UBC Sunflower Genome Dataset

This dataset is a catalogue of functionally important variation that can be used to create better-adapted sunflower varieties (e.g. developing breeding lines with improved drought tolerance) and to study the genetic mechanisms driving evolution and adaptation.

Sunflowers are challenging plants to work with, in part because their genome is large (3.6 billion base pairs), exceeding that of humans by 300 million base pairs, but also because the genomes of different sunflower lines differ in gene content and genome structure. This dataset is the result of hundreds of thousands of vcpu hours.

To the best of our knowledge, as of this writing, this is the largest genomic dataset for sunflower in the world. It is composed of whole-genome-shotgun sequence data from 2,392 diverse lines of cultivated, wild, and landrace sunflowers.

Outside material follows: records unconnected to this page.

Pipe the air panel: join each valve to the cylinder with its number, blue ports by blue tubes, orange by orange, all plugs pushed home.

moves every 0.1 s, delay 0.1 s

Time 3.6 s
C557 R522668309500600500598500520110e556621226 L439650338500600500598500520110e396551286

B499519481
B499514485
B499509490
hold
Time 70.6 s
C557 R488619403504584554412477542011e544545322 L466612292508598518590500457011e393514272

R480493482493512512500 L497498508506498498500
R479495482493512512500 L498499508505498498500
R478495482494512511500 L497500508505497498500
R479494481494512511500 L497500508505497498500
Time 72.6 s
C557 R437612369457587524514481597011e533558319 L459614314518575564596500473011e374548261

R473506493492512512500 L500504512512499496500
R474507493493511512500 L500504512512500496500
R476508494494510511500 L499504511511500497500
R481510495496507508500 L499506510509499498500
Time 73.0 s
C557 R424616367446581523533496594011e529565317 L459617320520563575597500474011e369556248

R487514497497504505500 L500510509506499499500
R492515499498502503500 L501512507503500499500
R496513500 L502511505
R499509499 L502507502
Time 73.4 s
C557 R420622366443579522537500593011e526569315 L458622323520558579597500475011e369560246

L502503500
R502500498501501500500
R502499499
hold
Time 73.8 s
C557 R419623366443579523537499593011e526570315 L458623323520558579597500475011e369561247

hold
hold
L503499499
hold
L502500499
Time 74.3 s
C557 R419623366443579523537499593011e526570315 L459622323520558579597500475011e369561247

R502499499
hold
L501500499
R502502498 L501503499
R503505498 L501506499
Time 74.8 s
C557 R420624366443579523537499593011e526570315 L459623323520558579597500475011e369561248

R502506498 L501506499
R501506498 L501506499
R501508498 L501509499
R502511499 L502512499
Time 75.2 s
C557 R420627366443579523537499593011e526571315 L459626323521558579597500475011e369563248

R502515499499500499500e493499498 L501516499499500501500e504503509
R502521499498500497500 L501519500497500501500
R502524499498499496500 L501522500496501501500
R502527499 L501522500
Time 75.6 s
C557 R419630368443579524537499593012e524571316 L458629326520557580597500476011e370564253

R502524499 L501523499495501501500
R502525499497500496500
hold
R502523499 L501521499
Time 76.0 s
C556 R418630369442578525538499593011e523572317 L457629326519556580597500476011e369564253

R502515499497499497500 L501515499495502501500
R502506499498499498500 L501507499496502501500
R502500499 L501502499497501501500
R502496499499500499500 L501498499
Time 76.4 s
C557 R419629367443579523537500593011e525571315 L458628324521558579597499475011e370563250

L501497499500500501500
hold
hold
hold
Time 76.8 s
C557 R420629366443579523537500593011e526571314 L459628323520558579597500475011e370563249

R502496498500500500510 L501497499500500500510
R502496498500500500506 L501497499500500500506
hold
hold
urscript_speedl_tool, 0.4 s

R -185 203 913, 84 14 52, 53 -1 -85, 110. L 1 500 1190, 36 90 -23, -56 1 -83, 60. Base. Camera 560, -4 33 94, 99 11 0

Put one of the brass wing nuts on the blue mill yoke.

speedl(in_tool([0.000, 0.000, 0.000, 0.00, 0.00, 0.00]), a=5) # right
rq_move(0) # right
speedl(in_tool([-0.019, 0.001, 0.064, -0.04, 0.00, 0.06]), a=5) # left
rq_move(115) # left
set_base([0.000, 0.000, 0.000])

What can be found in this set?

This dataset allows the genetic study of the germplasm (i.e. seed) of 2392 Sunflowers (a mix of wild, landrace, and cultivated varieties), from multiple species, collected from diverse ecosystems throughout North America. Plants were grown in a common garden experiment (in greenhouse), and then whole-genome-sequenced over a total of 3523 Illumina HiSeq runs. All the plants involved are associated with curated metadata in NCBI’s Short Read Archive (SRA), where the raw source data is currently available. Along with our analyzed dataset, we also have phenotypic data and environmental metrics which will accompany this dataset.

The genetic data is available in common data formats used in bioinformatics (fastq, bam, .g.vcf, vcf). Scripts and programs used to produce the datase will be made available in a public git repository.

The current dataset consists in sunflower sequences aligned to the best genome reference currently available for sunflower (Ha412HO v2). The dataset will be grown to include variant calls and filtered datasets (preserving only high-quality variants).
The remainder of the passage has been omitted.